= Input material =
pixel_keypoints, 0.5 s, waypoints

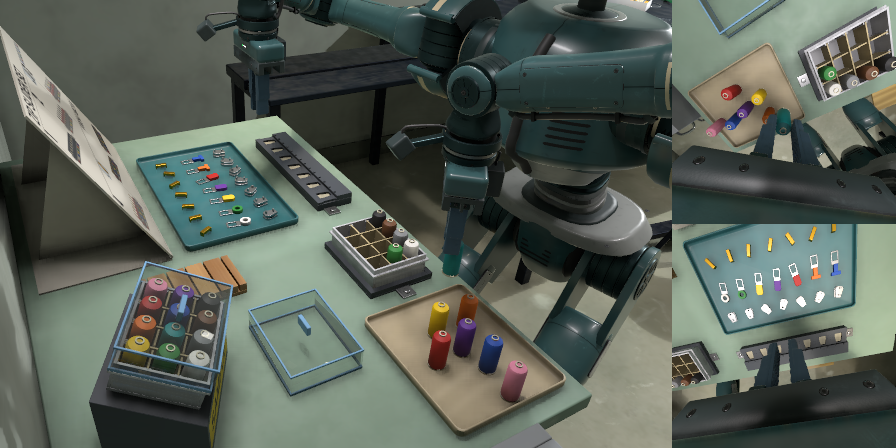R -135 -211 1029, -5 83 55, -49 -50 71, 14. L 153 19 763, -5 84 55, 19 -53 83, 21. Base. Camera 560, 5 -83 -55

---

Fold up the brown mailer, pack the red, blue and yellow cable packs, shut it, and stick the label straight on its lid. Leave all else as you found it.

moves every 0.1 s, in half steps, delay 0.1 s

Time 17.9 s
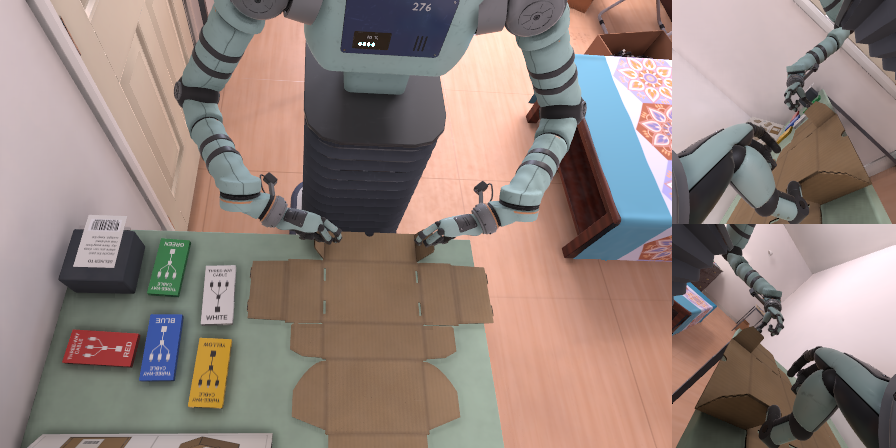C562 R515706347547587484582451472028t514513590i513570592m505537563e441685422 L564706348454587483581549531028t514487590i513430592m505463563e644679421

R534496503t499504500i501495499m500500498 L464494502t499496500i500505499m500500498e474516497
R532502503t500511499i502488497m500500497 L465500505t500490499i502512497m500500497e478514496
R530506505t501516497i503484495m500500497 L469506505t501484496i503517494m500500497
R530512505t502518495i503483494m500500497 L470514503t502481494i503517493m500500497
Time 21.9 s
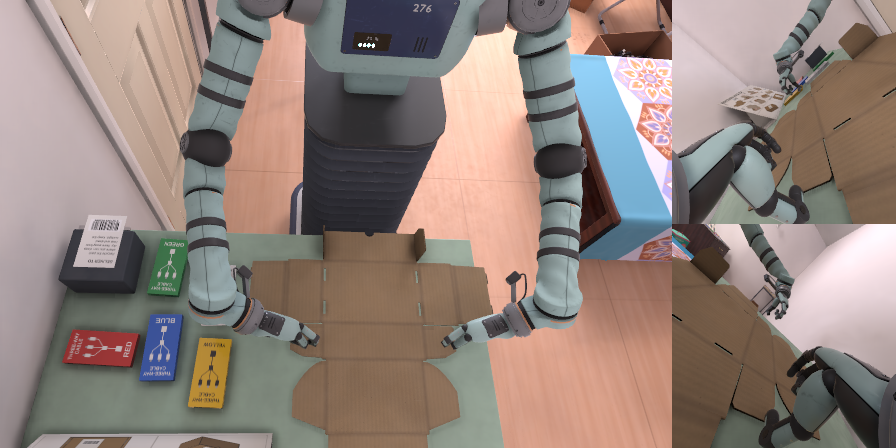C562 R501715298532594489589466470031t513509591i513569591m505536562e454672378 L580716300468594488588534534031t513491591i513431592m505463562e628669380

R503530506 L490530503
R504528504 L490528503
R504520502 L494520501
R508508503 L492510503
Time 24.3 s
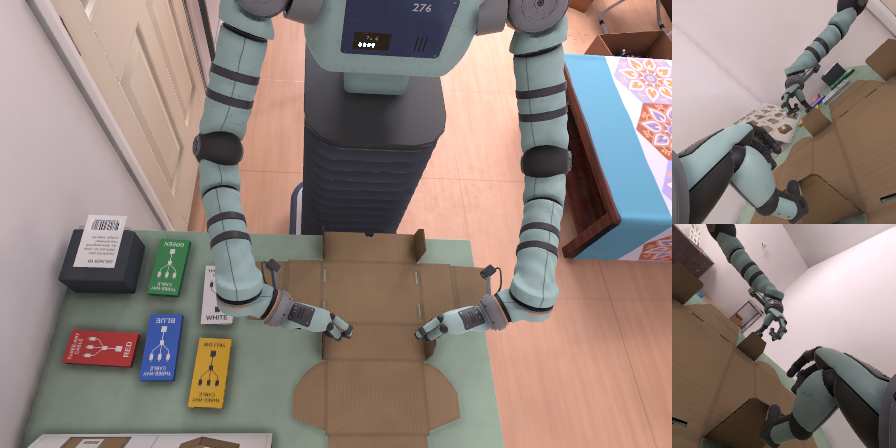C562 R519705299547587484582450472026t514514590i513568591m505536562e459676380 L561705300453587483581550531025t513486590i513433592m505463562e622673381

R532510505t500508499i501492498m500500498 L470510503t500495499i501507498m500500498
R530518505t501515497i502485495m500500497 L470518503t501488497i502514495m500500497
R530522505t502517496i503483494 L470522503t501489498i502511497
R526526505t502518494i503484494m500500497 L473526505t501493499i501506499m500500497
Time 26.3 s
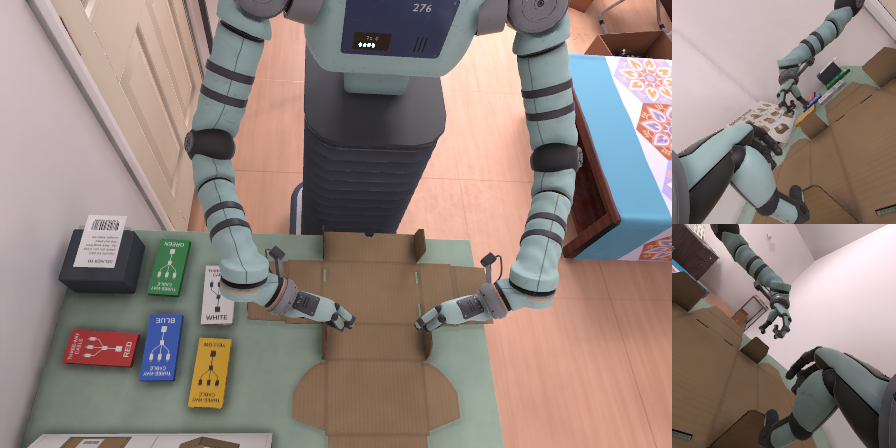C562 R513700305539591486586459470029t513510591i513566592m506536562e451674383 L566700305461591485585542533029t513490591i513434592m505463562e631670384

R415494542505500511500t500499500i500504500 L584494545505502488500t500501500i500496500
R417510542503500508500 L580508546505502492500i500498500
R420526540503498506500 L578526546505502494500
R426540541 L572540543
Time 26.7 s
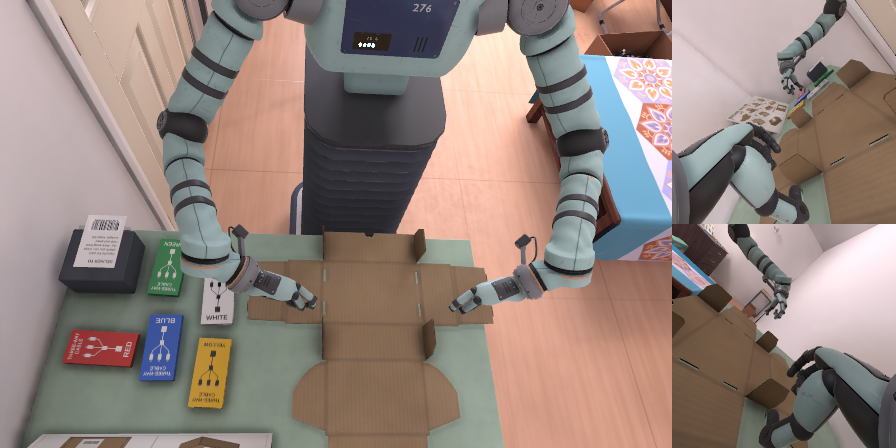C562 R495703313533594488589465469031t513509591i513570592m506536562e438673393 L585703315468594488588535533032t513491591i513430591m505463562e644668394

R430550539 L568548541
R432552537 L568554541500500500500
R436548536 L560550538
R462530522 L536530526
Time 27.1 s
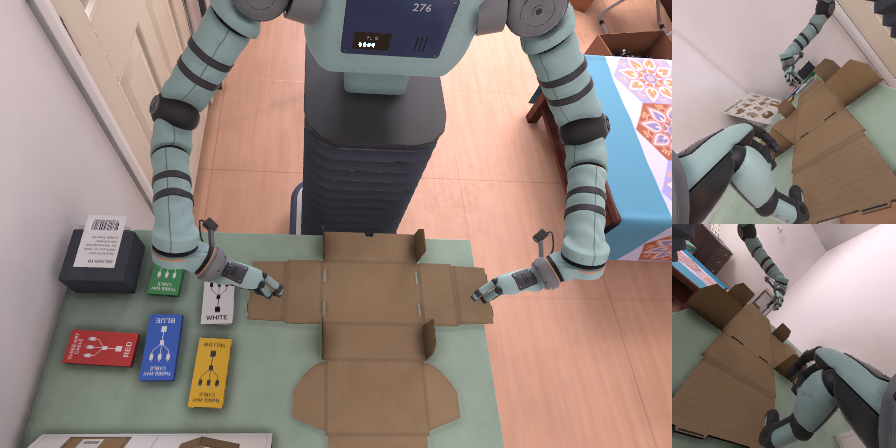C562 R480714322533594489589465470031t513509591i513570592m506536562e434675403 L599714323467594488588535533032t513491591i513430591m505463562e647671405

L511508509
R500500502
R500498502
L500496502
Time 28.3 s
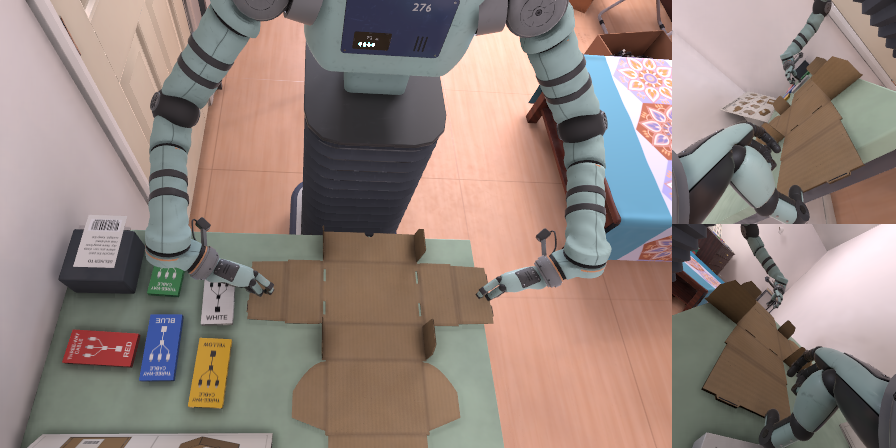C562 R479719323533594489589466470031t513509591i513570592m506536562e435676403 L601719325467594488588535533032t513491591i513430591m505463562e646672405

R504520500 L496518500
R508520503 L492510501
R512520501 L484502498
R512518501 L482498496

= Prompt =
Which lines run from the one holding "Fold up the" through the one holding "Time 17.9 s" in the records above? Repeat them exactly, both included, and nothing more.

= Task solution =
Fold up the brown mailer, pack the red, blue and yellow cable packs, shut it, and stick the label straight on its lid. Leave all else as you found it.

moves every 0.1 s, in half steps, delay 0.1 s

Time 17.9 s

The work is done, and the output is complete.